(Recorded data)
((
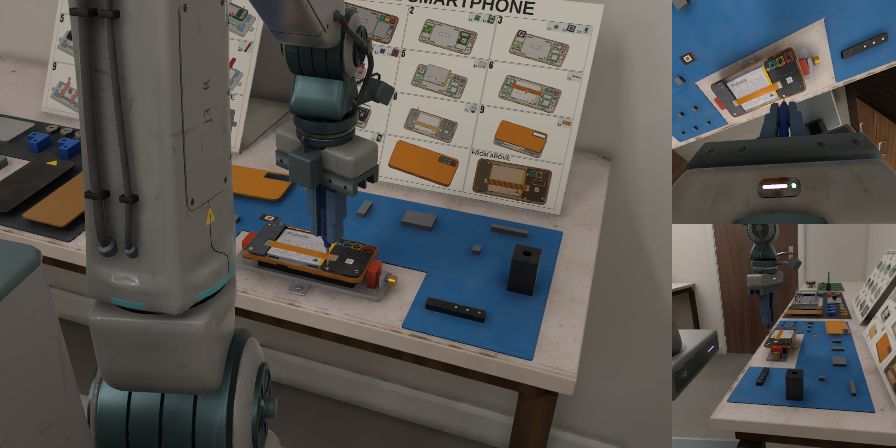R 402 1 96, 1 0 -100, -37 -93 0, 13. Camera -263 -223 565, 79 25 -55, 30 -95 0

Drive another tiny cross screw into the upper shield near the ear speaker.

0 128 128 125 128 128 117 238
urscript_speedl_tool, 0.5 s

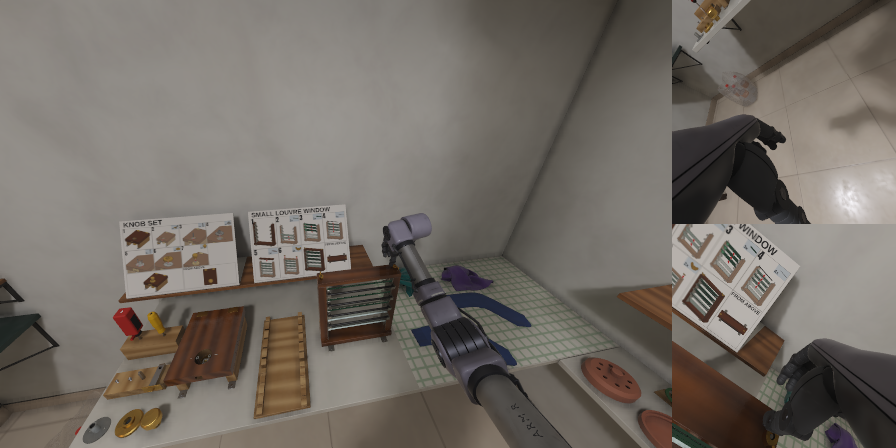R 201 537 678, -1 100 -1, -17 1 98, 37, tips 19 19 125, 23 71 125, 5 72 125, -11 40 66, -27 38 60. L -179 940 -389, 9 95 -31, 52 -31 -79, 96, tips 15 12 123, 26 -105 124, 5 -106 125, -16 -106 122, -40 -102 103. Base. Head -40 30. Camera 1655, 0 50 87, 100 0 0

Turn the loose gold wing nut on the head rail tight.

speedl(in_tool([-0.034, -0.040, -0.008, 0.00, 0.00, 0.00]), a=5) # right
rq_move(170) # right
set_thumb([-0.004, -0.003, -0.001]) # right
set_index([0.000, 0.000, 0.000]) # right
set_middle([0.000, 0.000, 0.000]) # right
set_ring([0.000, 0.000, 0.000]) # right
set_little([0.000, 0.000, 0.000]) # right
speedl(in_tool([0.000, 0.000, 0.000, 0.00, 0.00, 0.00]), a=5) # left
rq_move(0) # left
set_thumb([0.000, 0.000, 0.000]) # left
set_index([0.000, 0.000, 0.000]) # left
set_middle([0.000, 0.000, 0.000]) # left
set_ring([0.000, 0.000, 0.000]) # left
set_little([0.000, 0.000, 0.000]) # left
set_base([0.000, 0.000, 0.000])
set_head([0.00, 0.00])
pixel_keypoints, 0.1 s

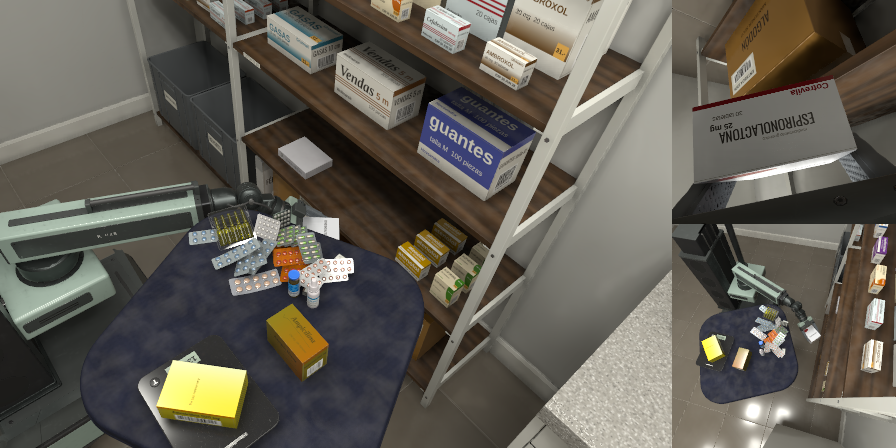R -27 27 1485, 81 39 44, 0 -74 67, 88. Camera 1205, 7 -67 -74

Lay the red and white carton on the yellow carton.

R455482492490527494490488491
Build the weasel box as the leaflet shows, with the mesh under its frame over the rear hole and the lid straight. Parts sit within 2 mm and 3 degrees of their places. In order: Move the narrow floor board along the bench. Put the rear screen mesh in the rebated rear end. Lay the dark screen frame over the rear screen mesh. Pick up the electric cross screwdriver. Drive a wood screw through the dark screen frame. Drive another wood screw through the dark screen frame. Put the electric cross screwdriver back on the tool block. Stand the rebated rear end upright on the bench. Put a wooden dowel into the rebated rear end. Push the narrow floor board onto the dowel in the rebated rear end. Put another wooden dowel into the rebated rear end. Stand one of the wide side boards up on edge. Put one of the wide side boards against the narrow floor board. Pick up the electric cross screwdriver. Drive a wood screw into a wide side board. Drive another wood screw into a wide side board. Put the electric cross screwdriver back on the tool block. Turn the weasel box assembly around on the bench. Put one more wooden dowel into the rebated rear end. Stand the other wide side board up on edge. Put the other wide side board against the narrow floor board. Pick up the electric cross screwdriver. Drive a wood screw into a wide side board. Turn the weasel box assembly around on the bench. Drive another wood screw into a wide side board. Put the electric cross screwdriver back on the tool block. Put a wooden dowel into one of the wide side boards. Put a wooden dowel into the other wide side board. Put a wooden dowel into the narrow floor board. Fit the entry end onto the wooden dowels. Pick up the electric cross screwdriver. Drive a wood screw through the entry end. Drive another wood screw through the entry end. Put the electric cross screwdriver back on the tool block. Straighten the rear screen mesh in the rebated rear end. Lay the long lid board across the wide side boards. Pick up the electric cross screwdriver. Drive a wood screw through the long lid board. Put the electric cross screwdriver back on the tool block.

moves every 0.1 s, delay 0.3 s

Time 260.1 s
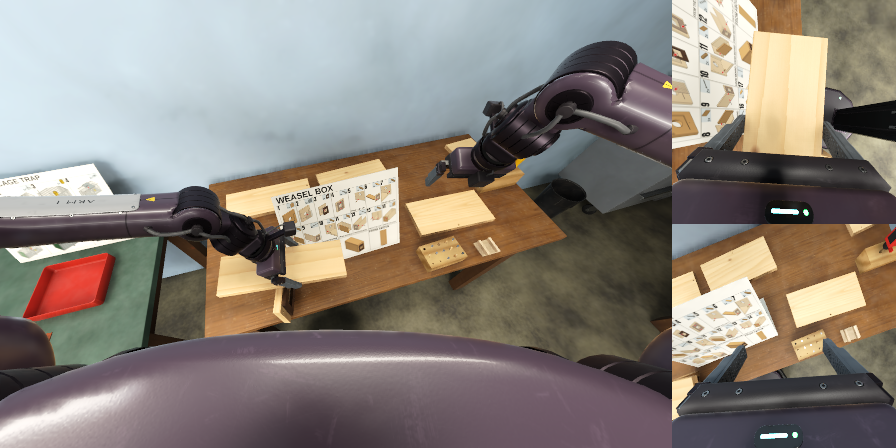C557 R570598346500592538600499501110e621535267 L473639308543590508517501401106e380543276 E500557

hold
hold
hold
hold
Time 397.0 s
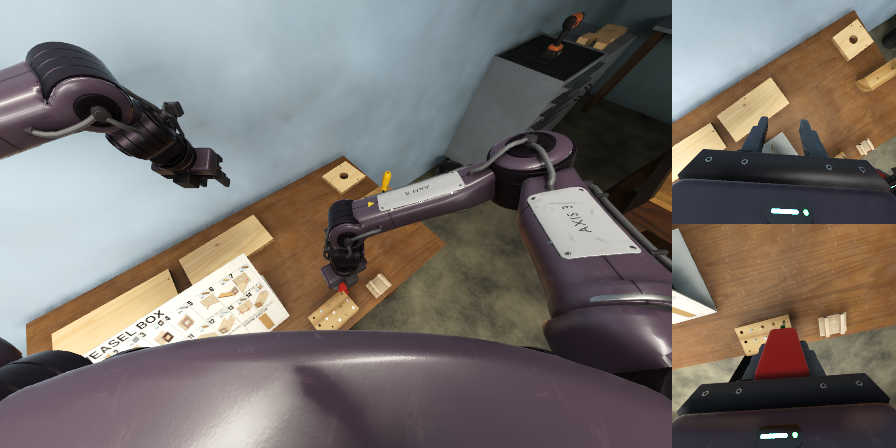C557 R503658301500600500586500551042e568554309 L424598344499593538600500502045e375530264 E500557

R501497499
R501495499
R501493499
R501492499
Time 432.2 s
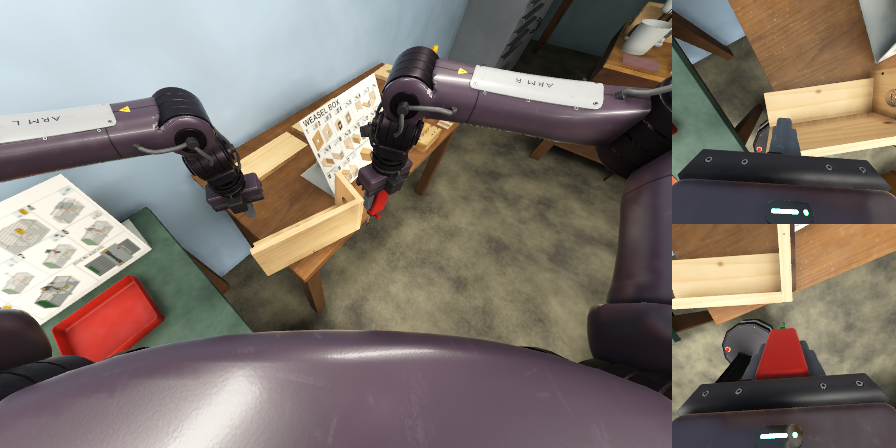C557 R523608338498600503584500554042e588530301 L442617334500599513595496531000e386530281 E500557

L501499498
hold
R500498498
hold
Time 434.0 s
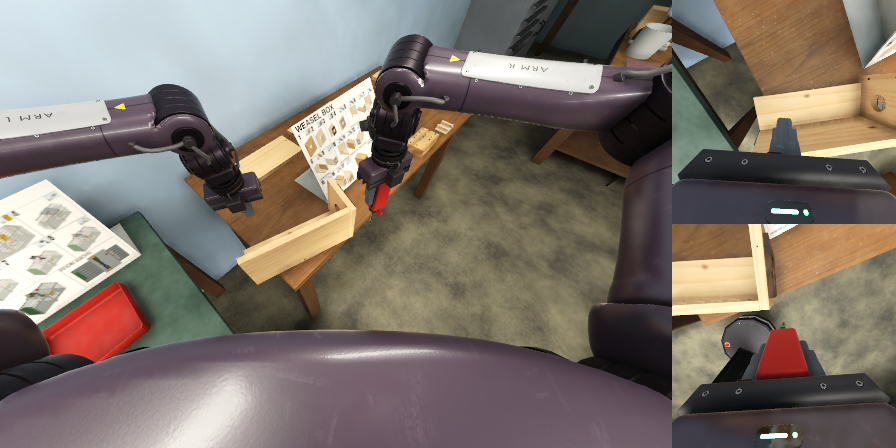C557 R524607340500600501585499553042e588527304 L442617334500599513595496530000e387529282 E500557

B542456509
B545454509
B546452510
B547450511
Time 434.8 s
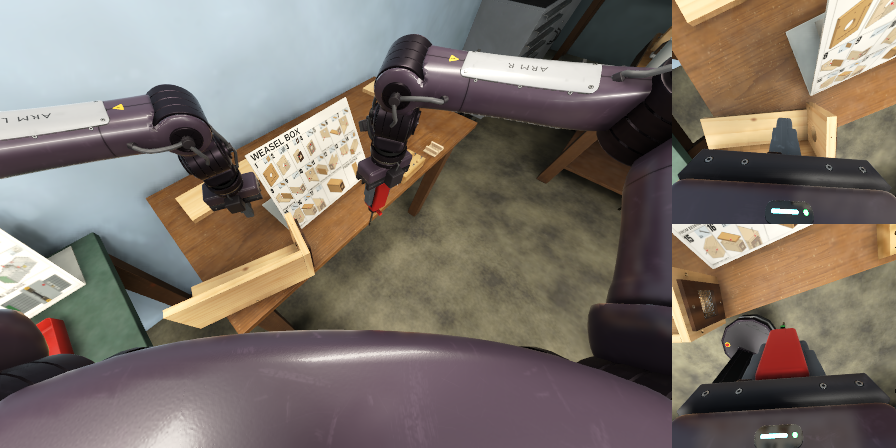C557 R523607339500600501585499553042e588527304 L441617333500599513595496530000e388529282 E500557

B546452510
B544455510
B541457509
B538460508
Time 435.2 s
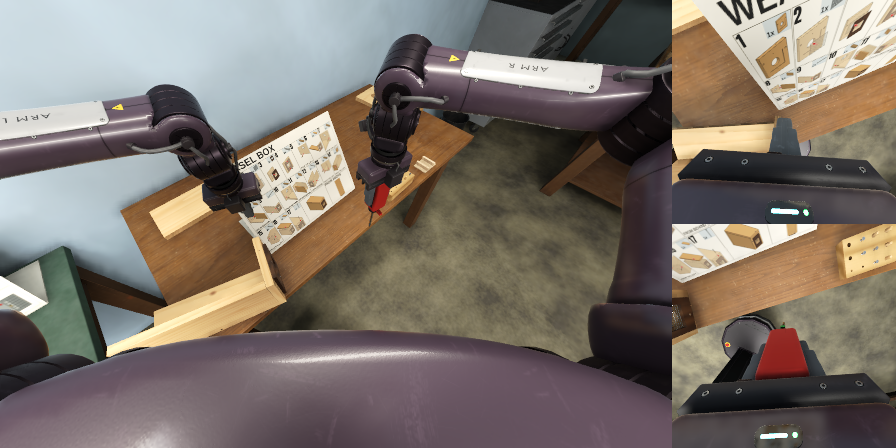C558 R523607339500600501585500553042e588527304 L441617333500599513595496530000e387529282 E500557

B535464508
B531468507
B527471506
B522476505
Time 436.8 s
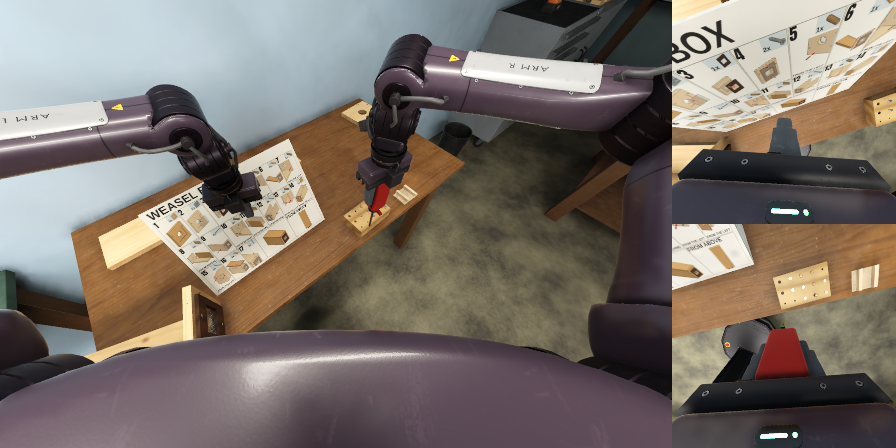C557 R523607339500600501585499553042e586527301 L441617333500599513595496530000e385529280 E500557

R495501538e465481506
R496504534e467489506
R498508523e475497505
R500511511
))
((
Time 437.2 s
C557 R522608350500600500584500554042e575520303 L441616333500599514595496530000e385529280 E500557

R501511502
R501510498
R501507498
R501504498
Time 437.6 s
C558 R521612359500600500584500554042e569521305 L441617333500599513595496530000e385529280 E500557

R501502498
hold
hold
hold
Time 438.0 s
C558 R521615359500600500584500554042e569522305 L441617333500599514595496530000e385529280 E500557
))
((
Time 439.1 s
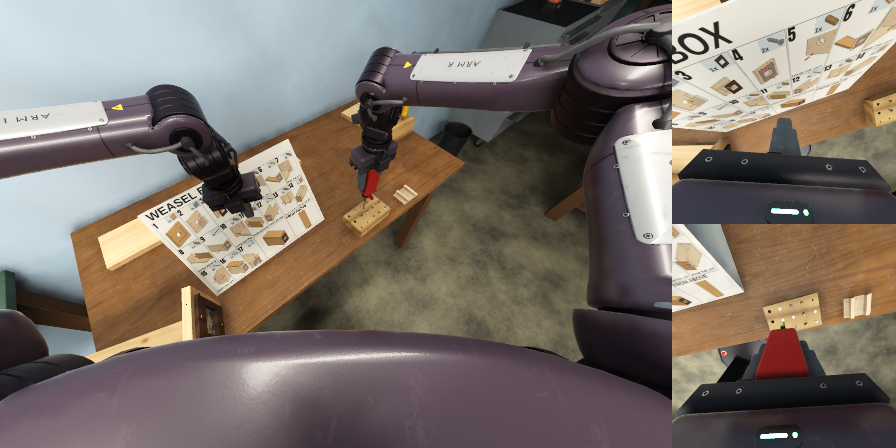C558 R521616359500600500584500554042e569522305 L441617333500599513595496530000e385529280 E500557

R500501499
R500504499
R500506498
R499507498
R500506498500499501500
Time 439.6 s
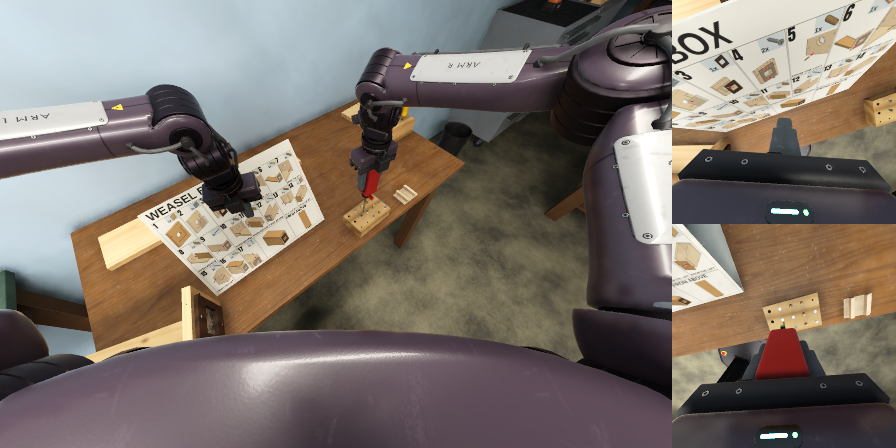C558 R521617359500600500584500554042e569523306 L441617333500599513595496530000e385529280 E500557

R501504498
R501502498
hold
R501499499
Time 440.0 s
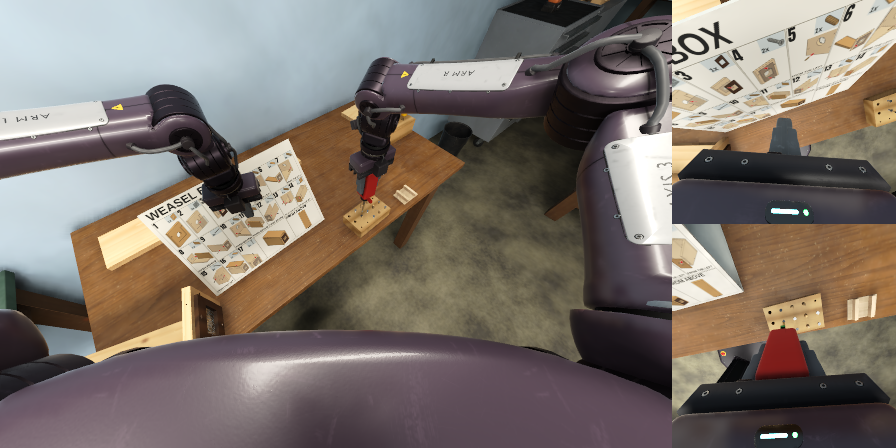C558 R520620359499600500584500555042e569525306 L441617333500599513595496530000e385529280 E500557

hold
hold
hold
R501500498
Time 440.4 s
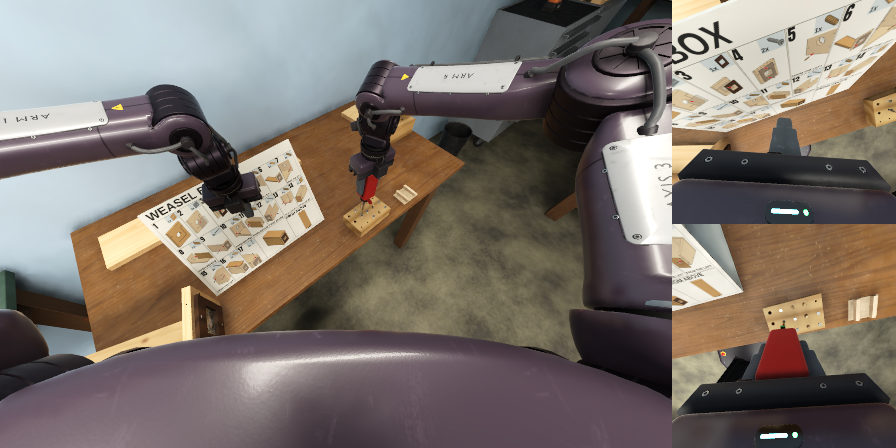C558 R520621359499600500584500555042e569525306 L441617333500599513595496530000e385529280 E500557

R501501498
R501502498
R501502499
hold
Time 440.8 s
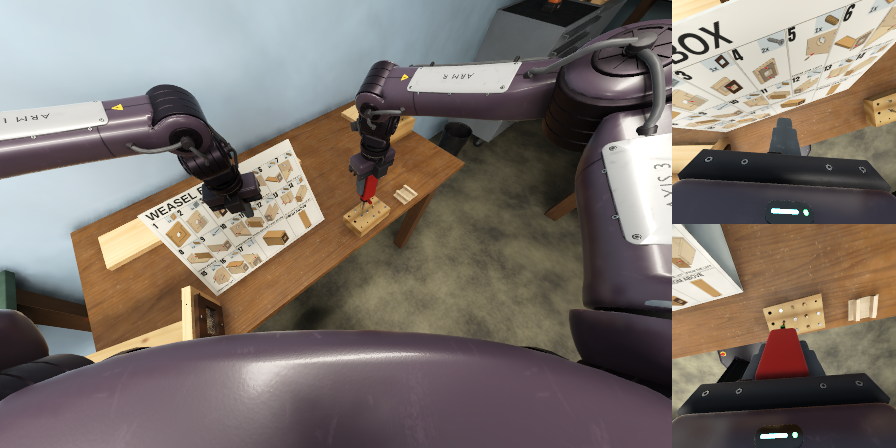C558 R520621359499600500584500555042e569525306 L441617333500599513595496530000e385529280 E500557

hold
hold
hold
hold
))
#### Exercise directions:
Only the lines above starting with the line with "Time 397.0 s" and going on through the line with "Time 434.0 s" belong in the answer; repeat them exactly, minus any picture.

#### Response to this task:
Time 397.0 s
C557 R503658301500600500586500551042e568554309 L424598344499593538600500502045e375530264 E500557

R501497499
R501495499
R501493499
R501492499
Time 432.2 s
C557 R523608338498600503584500554042e588530301 L442617334500599513595496531000e386530281 E500557

L501499498
hold
R500498498
hold
Time 434.0 s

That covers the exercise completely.